剣が交叉するたび、高い金属音が辺りに響く。フェルにはそれが、果てしなく耳障りに聞こえた。定まっていなかった焦点を、二人の戦闘に合わせる。シリウスのバスタードソードに対し、アレクの細身のフラムベルクは分が悪いようだ。
「だからレイピアはやめろって言ったでしょう‥‥」
フェルは小さく呟いた。そもそもレイピアは、持つ者の技量が反映されやすい剣である。アレクの腕では、単なる装飾以上の意味は持ち得ない。そう彼は進言したのだった。
二人の技量の差は明らかだった。フェルの目には、シリウスが努めて相手の剣を狙っているように見えた。しかもかなーり手加減しつつ。普通にバスタードソードを振るえば、アレクの剣は一発で使いものにならなくなってしまう‥‥シリウスは見せ場を作ろうとしていたのだ。
しかし次の一撃で、フラムベルクは真っ二つに折れた。元々相手の剣を受けとめるようには作られていない。軽くとはいえ、何度も衝撃を与えられて耐久値が限界を切ったようだ。
「しまった!」
不測の事態に、アレクはたじろいだ。剣を折られてしまっては、子供たちにかっこいいところを見せられなくなってしまう。
「ちっ」
舌打ちをしたのはフェル。咄嗟に、胸ポケットから短い棒状のものを取り出す。
「アレク様、これを!」
声と当時に、何かが飛んだ。どうにか受け取ることに成功したアレクは、持っていたフラムベルクの残骸をいまいましげに投げ捨てた。

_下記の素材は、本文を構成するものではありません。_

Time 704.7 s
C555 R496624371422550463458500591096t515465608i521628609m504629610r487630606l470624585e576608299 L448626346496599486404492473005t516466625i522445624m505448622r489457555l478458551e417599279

そして気を鎮めつつ、手の中のものを強く握り締める。その直後、空気を震わせて青白いソードが発生した。
「ビームセイバー!?」
いきなり登場した強力な武器に、警戒の色を強めるシリウス。相手があれでは、バスタードソードといえども無事では済まないだろう。出力如何によっては焼ききられてしまうかもしれない。受けるか、避けるか決めかねている彼に、輝く長剣が迫った。
次の瞬間、正義のバスタードソードは、悪のビームセイバーを受けとめていた。‥‥いや、正確には剣を翳し、セイバーが触れるか触れないかの瞬間を見計らって背後に飛び退ったのだ。そしてすぐに、ビームにさらされた剣を確かめる。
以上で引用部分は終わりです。